Once baby has fed and settled they should be placed in their own sleep space in the same room as parents.
Several studies have been conducted to try to answer the question whether bed-sharing with a term, non-low birth weight infant whose mother did not smoke during pregnancy and where parents do not smoke, drink alcohol or take drugs is safe.
It has not been possible to conclude that for infants 3 months or younger bed-sharing is safe in any circumstances.
The Scottish Government’s Reduce the Risk of Cot death booklet (endorsed by SCDT and Unicef) advises the following –
For the first 6 months the safest place for your baby to sleep is in their own cot in the same room as you
Don’t bed-share if you or your partner:
- (1) Smoke
- (2) Have recently drunk any alcohol
- (3) Have taken medication or drugs that could make you sleepy
- (4) Are unusually tired to the point where you would find it difficult to respond to your baby.
The risks of bed-sharing are also increased if your baby:
- (5) Was premature (born before 37 weeks)
- (6) Was of low birth weight (less than 2.5kg or 5lbs 8oz)
There is also a risk that your baby might (7) overheat in your bed, or (8) you might roll over in your sleep and suffocate your baby. (9) Your baby could get caught between the wall and the bed, or (10) could roll out of the bed and be injured.

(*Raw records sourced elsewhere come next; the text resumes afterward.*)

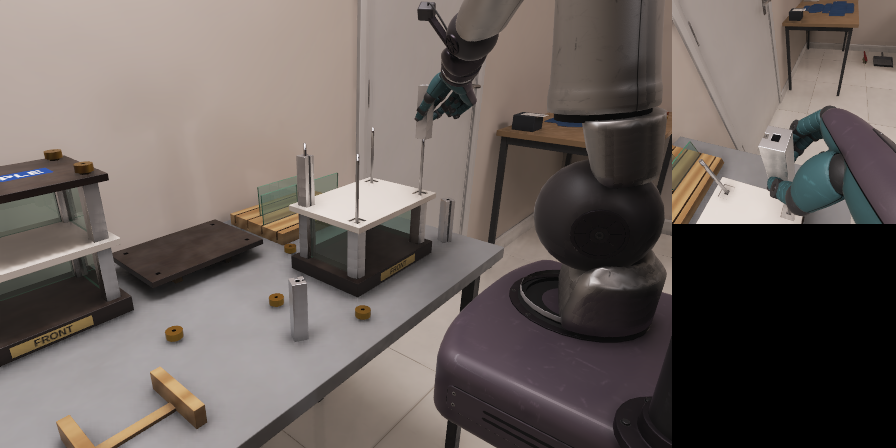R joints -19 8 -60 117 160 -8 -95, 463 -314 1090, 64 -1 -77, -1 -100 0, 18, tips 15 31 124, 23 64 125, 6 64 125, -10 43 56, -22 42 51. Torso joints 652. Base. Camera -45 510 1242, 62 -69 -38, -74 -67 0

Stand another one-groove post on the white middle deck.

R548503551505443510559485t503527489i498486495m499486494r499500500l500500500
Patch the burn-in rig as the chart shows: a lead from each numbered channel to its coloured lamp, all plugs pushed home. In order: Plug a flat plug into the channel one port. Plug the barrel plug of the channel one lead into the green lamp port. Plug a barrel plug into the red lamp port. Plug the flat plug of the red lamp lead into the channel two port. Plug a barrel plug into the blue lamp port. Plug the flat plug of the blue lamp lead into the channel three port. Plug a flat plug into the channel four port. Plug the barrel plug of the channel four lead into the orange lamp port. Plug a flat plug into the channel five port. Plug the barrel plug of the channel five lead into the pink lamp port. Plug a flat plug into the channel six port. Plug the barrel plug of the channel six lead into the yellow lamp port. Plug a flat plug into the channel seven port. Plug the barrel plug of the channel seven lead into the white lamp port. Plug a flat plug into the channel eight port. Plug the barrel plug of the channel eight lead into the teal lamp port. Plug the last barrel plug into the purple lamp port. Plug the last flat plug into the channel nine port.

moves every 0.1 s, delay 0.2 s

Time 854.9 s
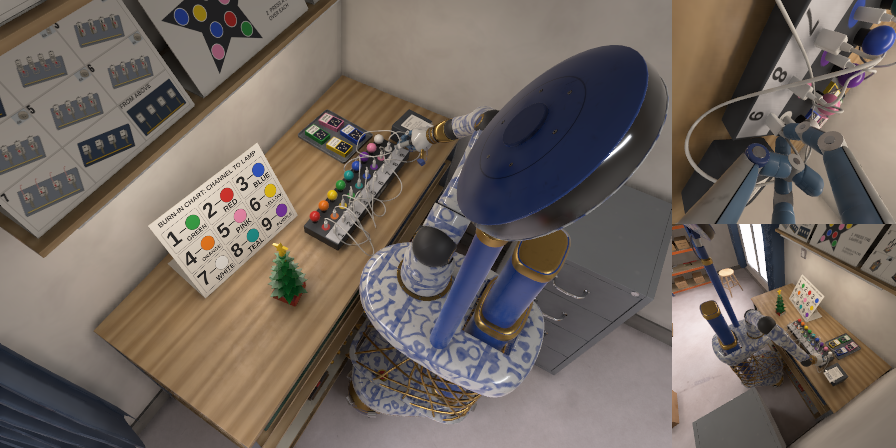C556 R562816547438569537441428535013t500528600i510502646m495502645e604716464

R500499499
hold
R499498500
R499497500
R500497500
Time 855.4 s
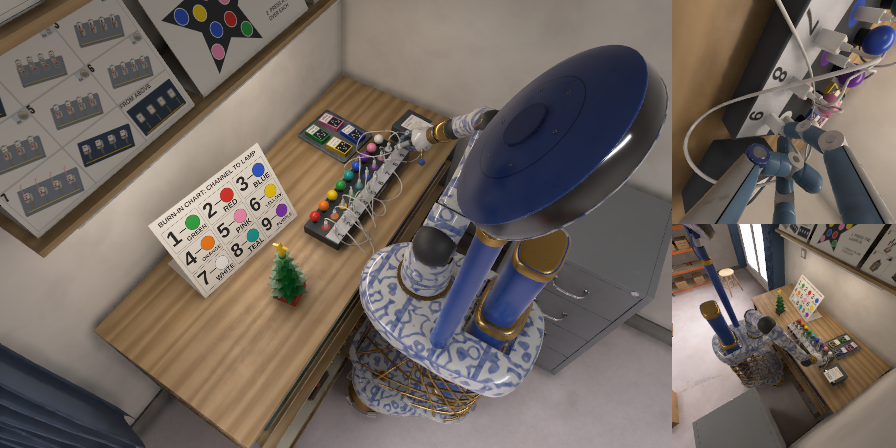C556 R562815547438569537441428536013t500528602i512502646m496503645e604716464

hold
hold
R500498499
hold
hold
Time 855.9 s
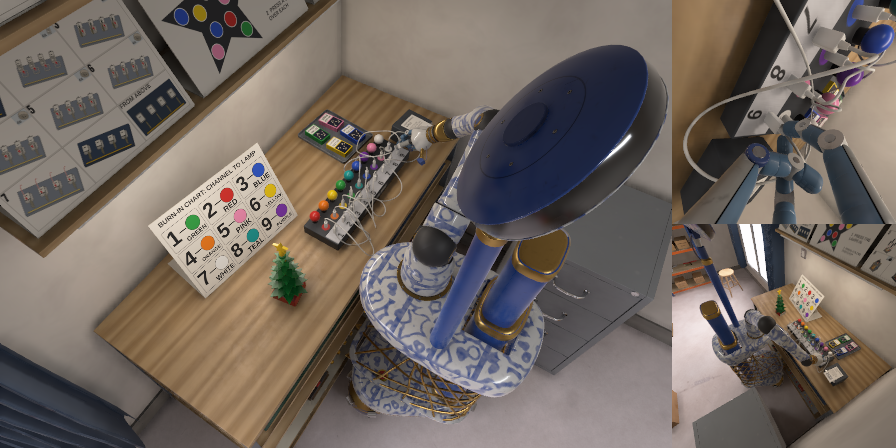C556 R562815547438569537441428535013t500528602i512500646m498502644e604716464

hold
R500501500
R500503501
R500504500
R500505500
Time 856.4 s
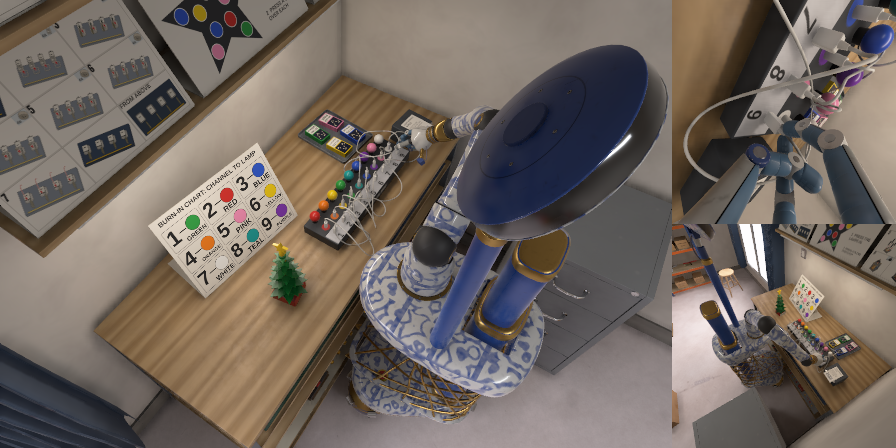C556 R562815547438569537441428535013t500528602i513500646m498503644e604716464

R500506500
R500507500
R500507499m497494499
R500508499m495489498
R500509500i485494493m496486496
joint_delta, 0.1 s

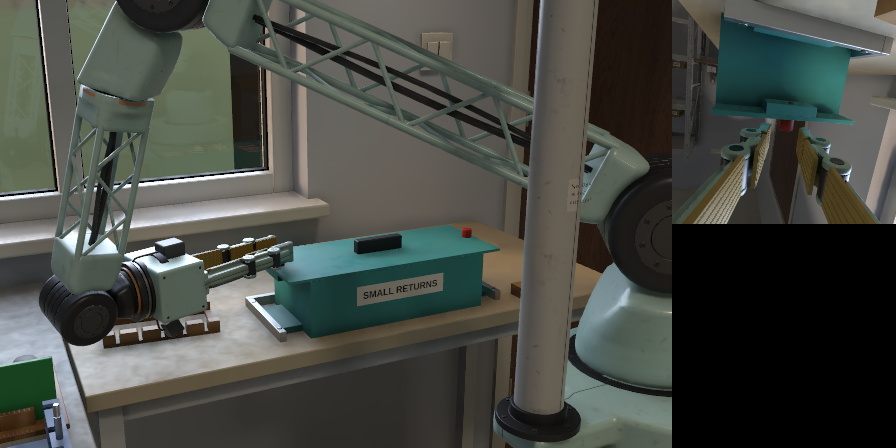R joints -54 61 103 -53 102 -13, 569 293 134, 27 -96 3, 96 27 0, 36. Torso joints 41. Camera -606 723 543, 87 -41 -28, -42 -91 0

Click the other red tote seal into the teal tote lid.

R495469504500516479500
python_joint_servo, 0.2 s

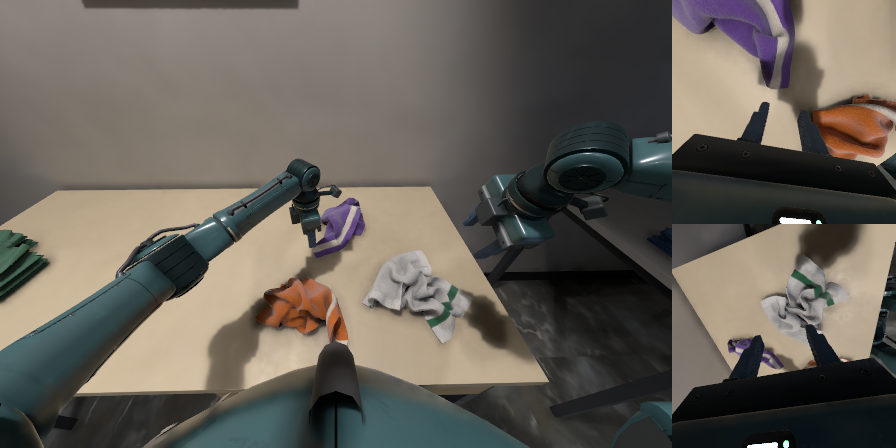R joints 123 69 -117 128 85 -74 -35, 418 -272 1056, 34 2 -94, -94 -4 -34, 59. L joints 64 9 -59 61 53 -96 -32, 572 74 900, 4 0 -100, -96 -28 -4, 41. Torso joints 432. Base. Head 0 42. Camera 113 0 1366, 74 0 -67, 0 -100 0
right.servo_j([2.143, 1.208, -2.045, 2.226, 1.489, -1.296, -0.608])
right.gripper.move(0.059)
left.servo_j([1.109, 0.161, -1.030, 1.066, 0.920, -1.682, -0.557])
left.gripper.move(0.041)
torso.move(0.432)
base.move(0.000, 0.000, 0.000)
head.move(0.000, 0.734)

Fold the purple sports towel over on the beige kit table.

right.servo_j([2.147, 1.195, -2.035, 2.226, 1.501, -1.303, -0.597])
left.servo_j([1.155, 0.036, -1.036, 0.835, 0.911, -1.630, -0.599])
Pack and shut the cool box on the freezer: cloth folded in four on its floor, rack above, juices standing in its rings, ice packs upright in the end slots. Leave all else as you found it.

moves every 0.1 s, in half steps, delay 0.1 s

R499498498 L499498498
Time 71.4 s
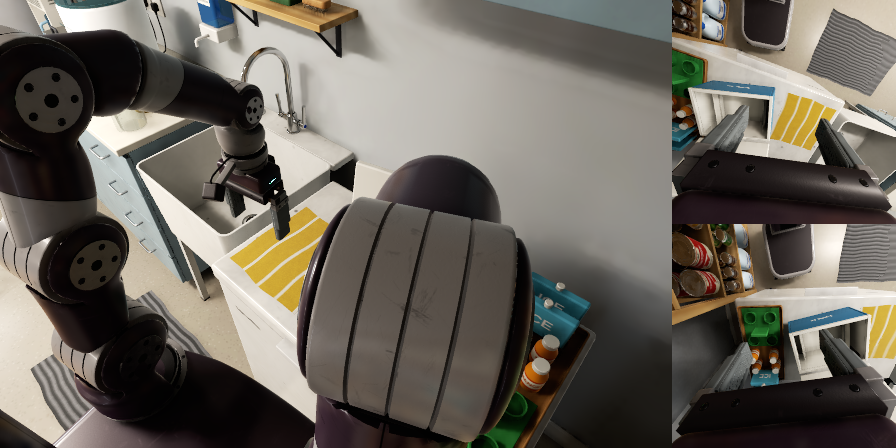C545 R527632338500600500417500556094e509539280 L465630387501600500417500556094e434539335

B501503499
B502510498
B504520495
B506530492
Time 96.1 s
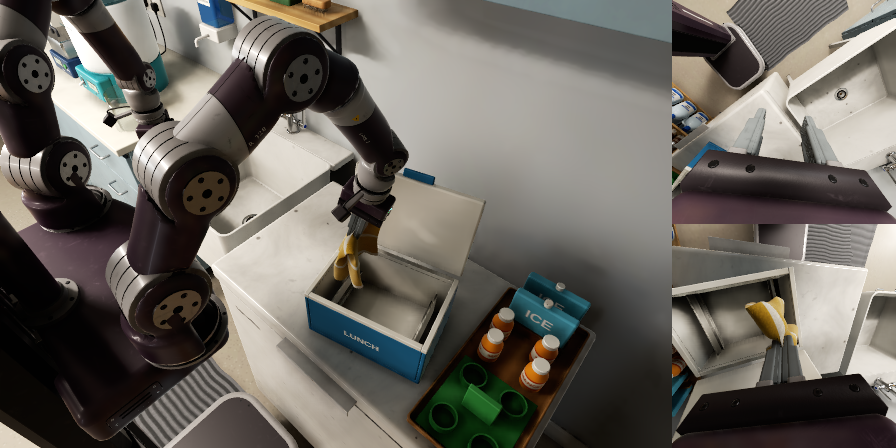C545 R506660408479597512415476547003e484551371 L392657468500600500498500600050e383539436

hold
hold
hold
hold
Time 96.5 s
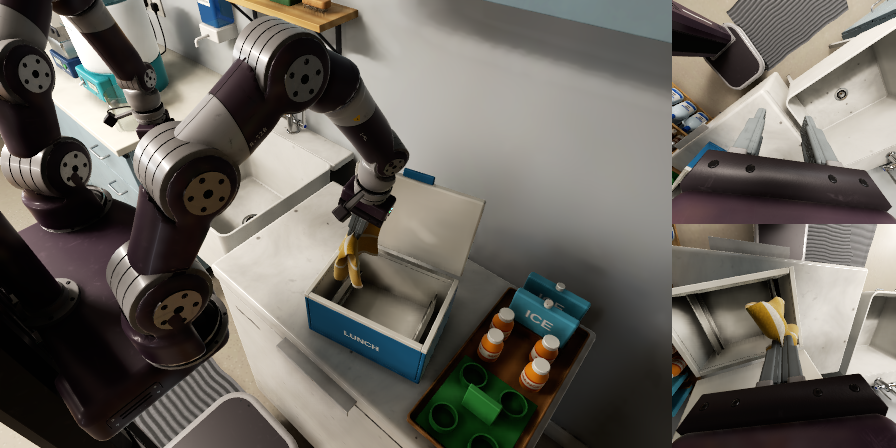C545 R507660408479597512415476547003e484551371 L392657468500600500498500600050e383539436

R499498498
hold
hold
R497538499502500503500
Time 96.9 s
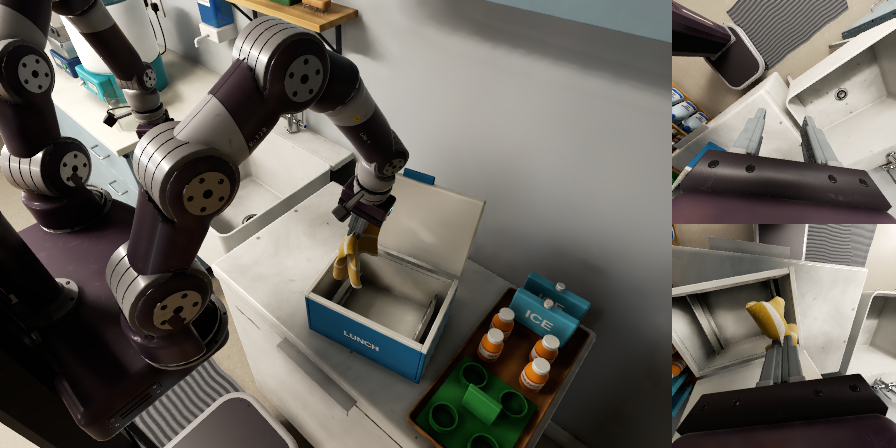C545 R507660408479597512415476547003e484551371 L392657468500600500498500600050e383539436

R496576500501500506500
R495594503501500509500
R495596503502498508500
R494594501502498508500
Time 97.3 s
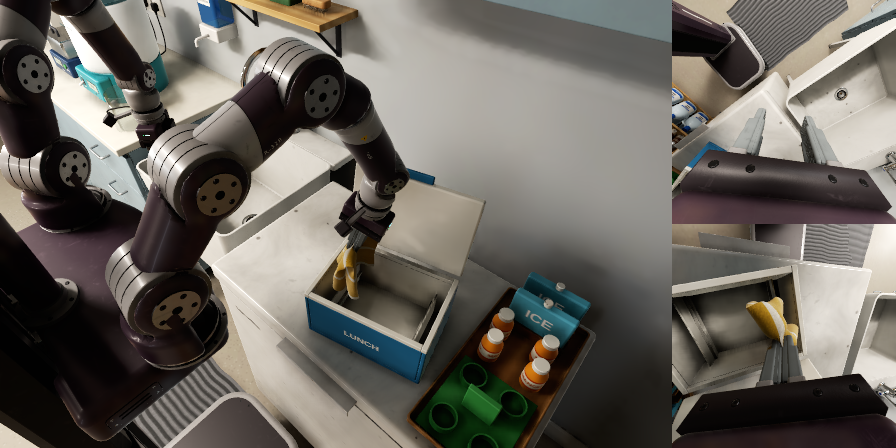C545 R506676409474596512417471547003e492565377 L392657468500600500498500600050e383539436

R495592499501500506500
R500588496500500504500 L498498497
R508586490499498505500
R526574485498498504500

Other factors not included in the leaflet which parents might also consider
In addition to these 10 factors, the condition of parent’s mattress and bedding (duvet/pillows) should be considered (it is common practice to thoroughly assess the condition of a baby’s mattress for safety). Also, a mixture of mattress condition and/or parental weight may affect the level and firmness of the surface. An uneven surface may lead to a baby rolling. As your body creates slopes on the mattress, there is a risk of your baby rolling over onto their front and being unable to breathe.
Other children or pets sleeping in the parental bed either for part or all of a sleep can increase risks further for an infant in the bed.
Accidental suffocation in the absence of parental smoking, alcohol and drug use is not common but it can happen when bed-sharing. This information is not given to cause fear but to empower people to be aware and gather all the information they need to make an informed decision about what is safest for their baby.
If you are considering bed-sharing, it is important to be aware of all risks and make decisions about where your baby sleeps based on all of this knowledge.
With all of these factors considered, it is the view of the Scottish Cot Death Trust that an infant bed-sharing with the adult(s) sleeping should be avoided. We aim to be transparent and ensure that families and the professionals supporting them have all of the information available to inform discussions and decision making.
For the first six months the safest place for a baby to sleep is their own firm, flat, and uncluttered space in the same room as you.
Things to consider
“cots that attach to our bed are popular, is this bed sharing?” – if one side of your cot drops down and attaches to your bed, then this technically becomes a shared sleeping space. We would encourage people to consider some of the above factors and ensure that bedding on the parent bed cannot enter baby’s sleep space.
“does this mean I can’t bring baby into bed at all?” – Not at all. It’s lovely to have your baby with you for a cuddle or a fed but it’s safest to put your baby back in their cot before you go to sleep.
Evidence For Our Message To Avoid Bed-Sharing
In 2013, an analysis of five major case control studies found a five fold increase risk of SUDI for breastfed infants under 3 months of age when bedsharing.
A Scottish study found the risks of bedsharing greatly increase when either parent smokes.